The US Department of Health and Human Services has canceled a contract between the Food and Drug Administration and a supplier of human fetal tissue, Advanced Bioscience Resources, according to an announcement on September 24. The company would have received $15,900 for human fetal tissue that would be used to make a laboratory mouse’s immune system more closely resemble a human’s, according to BuzzFeed News.
The move was preceded by a letter addressed to Food and Drug Administration (FDA) Commissioner Scott Gottlieb a week ago in which 85 House Republicans said they were troubled with the then-active contract.
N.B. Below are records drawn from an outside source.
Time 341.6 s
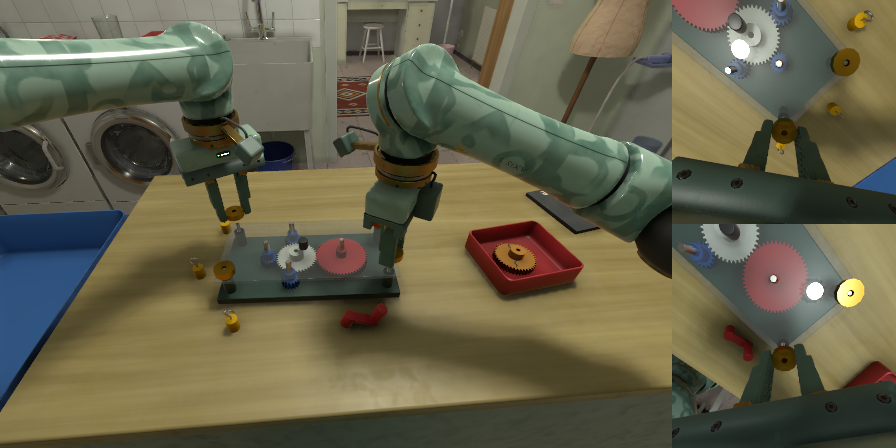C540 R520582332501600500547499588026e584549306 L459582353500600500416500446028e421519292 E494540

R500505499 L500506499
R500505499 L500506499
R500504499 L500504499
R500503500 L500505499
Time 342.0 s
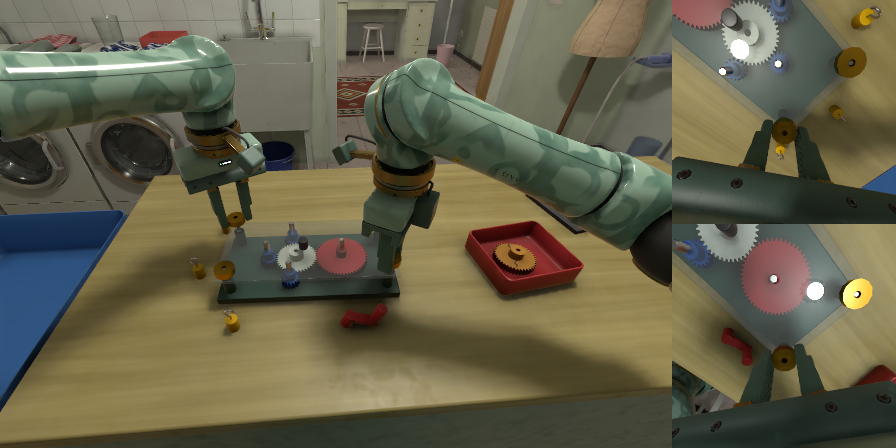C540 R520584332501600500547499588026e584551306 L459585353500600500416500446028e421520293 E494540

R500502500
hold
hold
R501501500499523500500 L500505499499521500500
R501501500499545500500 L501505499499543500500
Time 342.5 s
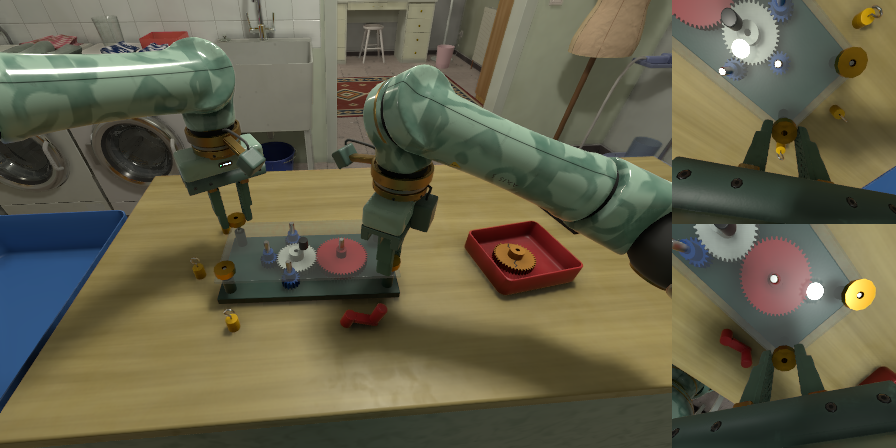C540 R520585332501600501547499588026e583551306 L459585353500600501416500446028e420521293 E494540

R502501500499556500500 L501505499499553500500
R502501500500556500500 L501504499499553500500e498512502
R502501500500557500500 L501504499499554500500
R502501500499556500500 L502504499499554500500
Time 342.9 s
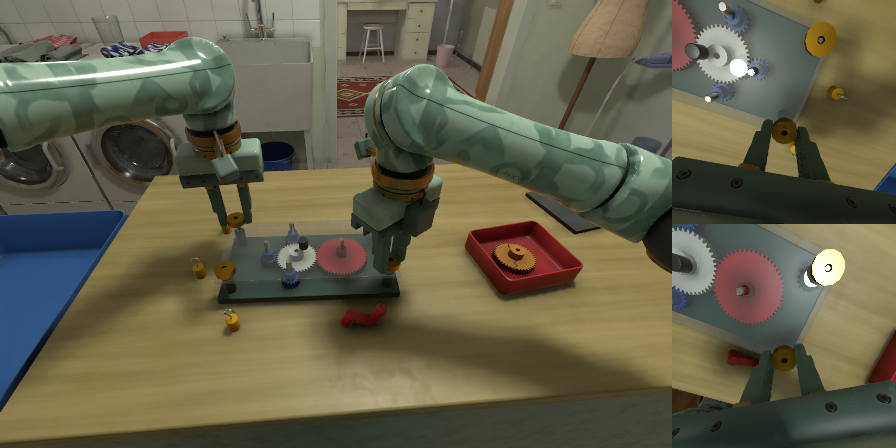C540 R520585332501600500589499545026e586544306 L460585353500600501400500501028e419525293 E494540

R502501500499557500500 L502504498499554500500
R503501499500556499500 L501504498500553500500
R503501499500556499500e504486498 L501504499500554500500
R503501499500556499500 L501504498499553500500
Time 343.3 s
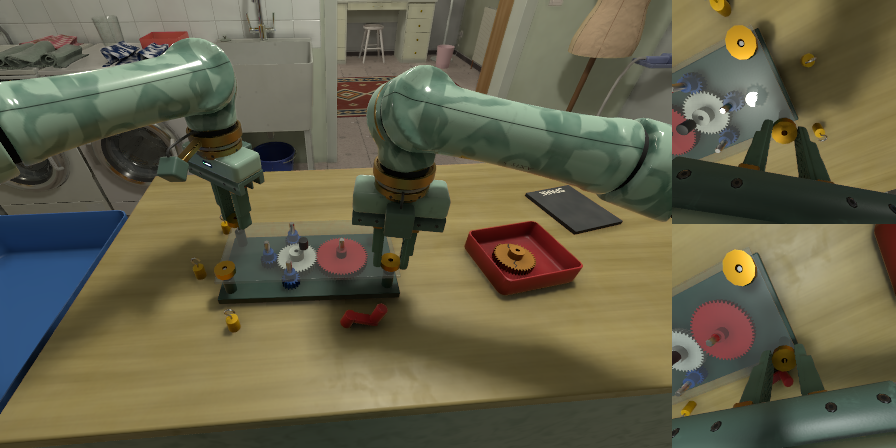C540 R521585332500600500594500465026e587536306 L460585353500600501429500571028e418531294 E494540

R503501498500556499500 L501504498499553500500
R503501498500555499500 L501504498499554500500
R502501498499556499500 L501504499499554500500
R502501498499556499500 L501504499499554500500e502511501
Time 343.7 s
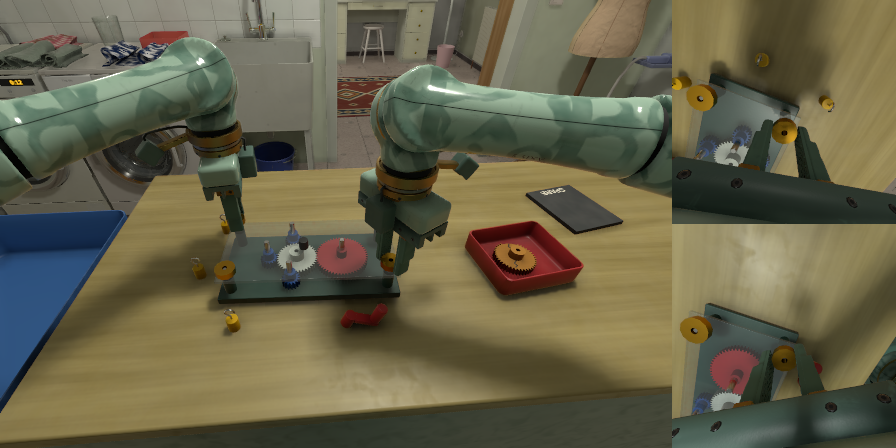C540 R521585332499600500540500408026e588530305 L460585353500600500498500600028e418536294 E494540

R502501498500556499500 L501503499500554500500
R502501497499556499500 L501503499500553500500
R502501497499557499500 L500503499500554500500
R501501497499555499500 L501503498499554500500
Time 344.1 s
The letter also claimed that the supplier had broken federal and state laws in the course of its sale of human fetal tissue.
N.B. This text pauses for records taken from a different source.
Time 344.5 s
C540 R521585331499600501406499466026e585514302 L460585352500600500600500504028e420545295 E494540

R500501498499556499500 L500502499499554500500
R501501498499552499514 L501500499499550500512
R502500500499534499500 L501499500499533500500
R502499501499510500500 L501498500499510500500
Health and Human Services (HHS) says in the statement it “was not sufficiently assured that the contract included the appropriate protections applicable to fetal tissue research or met all other procurement requirements.”
The agency will now carry out a survey of all research involving fetal tissue to make sure the protocols are above board and audit all acquisitions of such tissue.
“It could have a chilling effect on valuable research because companies who provide tissue may be scared out of use and provision,” Lawrence Goldstein of the University of California, San Diego School of Medicine tells Science. “Mice with human immune systems are incredibly valuable for research of terrible diseases, and there really is no alternative,” Goldstein tells BuzzFeed News.
Antiabortion activists are gratified by the government’s effort. “HHS’s newly-announced review of fetal tissue procurement and experimentation must be exacting, and it must terminate all other agreements for baby body parts,” David Daleiden, the Center for Medical Progress’s project leader, says in a statement.
According to The Washington Post, an HHS spokeswoman was reticent to reveal the details of the department’s review. Over 2017 and 2018, the National Institutes of Health (NIH) spent $98 million and $103 million, respectively, on outside projects involving fetal tissue, according to Science. But the NIH does not work with suppliers of fetal tissue for its intramural research.